Biden mandates COVID vaccine for feds, contractors

The vaccine mandate will supplant administration workforce policy put in place in July that requires either vaccinations or regular testing for federal employees and contractors.

NOTE: This article appeared first on FCW.com

President Joe Biden signed an executive order mandating vaccinations among federal executive branch employees on Thursday.

A separate executive order requires employees of companies that do business with the federal government be vaccinated.

The orders are part of a rollout of a new "six-pronged strategy" to quell the COVID-19 pandemic as the highly communicable Delta variant continues to spread, especially in regions of the country with low vaccination rates. The strategy includes mandating vaccines or testing for workers of companies that employ 100 or more workers, under a new Labor Department rule as well as provisions covering healthcare workers.

The White House expects to give federal employees "about 75 days" to be fully vaccinated, the official said. The mandate will have "limited exceptions" for medical or religious reasons. Like the administration's original requirements, feds who don't comply will face progressive disciplinary action, the official added.
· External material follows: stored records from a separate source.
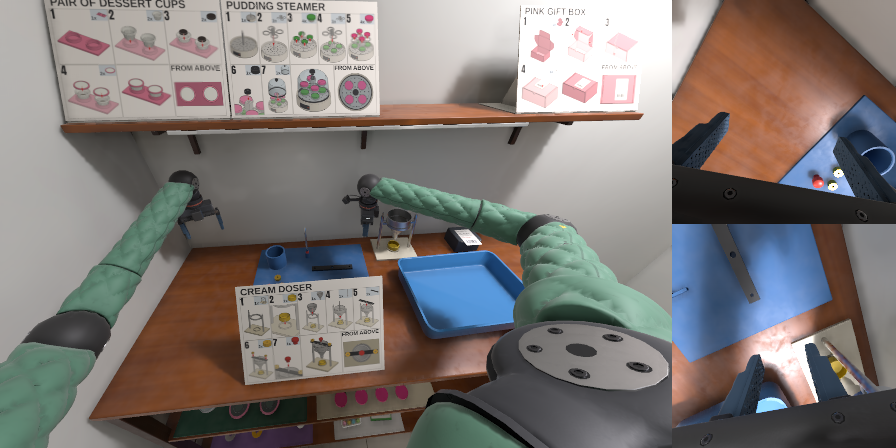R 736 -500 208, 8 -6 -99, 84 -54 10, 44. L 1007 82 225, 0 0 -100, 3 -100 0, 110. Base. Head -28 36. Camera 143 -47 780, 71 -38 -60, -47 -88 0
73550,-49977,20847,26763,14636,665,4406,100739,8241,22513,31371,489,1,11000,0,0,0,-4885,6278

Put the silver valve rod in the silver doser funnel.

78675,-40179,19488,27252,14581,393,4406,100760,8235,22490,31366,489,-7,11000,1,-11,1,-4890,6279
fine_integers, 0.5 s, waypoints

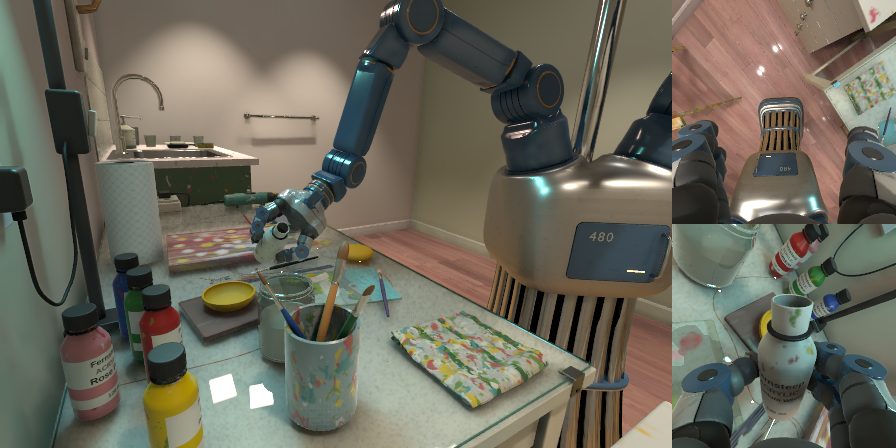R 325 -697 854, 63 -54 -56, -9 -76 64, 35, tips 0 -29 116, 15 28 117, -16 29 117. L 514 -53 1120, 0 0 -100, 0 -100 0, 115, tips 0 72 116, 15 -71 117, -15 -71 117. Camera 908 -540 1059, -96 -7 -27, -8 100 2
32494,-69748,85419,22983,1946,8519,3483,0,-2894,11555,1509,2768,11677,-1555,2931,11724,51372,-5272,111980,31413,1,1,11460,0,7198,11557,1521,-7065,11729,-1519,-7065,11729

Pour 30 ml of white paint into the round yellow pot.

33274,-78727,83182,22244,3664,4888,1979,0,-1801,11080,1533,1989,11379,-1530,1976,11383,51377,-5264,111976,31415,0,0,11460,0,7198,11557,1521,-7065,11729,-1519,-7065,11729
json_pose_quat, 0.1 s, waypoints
Under the order, agencies will develop their own programs to implement the vaccination mandate. The Safer Federal Task Force, which has been issuing health and safety guidance for agencies throughout the pandemic, has one week to issue guidance on how agencies will implement the new mandate.

The order covering contractors instructs agencies to ensure that contracts have a clause requiring contractors and subcontractors to comply with all guidance for contractor workplaces issued by the Safer Federal Workforce Task Force. That group is under a Sept. 24 deadline for issuing guidance on how this will all work for contractors.

The Federal Acquisition Regulatory Council is going to amend its regulations so that new solicitations and contracts have a clause on vaccines. It's under an Oct. 8 deadline for "initial steps" to implement with acquisition offices.

"If you want to work with the federal government and do business with us, get vaccinated. If you want to do business with the federal government, vaccinate your workforce," Biden said in a nationally televised address late Thursday afternoon.

The move marks a dramatic shift in the administration's policies for managing the COVID-19 pandemic among federal employees and contractors. While some agencies like the Department of Defense and the Department of Veterans Affairs have established vaccination mandates for some or all of their employees, the administration settled on a policy giving federal employees a choice to either get vaccinated or undergo regular COVID-19 testing and masking protocols.

Before the Sept. 9 orders, about 2.5 million service members and federal employees were operating under vaccine mandates being implemented by DOD, VA, the National Institutes of Health and the Indian Health Service.

But other questions about implementation remain.

It is not yet clear if the new policy will continue the practice of obtaining vaccination status from federal employees via "attestation" or require stricter proof of vaccination.

The administration official told reporters that "each agency will work with their employees to make sure they understand the benefits of vaccination and how the vaccines are safe, easy, free and widely accessible."

Everett Kelley, the president of the American Federation of Government Employees, said that vaccination "is the best way for us to protect each other in the workplace," but he also noted that changes to workplace requirements such as COVID vaccination, "should be negotiated with our bargaining units where appropriate."

"We expect to bargain over this change prior to implementation, and we urge everyone who is able to get vaccinated as soon as they can do so," Kelley said in an emailed statement.

Tony Reardon, the national president of the National Treasury Employees Union, said that Biden is within his rights to issue a mandate.

"NTEU members, like American society at large, will have differing reactions to the new policy. Some employees will disagree. Others will welcome the additional security that comes with knowing that all of their coworkers are vaccinated. Either way, the law is clear that employers, including the federal government, may implement a vaccination requirement for employees," Reardon said in an emailed statement.

Larry Cosme, president of the Federal Law Enforcement Officers Association, issued a statement calling the new mandate "misguided."

"We understand that threatening people’s livelihood and penalizing employees for making independent medical decisions is not the answer," he said. "We will continue to review the legal landscape for this order and act as appropriate to support our members and voice their concerns."

Federal managers also have concerns about being on the front lines of implementing the mandate.

"We want to be sure that guidance that comes from the centers of government is detailed and specific around how agencies should treat individuals" who might have medical or religious exemptions from vaccinations," said Chad Hooper, the executive director of the Professional Managers Association, a national membership association representing managers at the IRS, told FCW.

"Federal managers are personally, civilly liable for claims of discrimination arising out the workforce, and from the public, and I don't think that a lot of non- civil servants know that," Hooper said.

This story was updated multiple times on Sept. 9 with new information.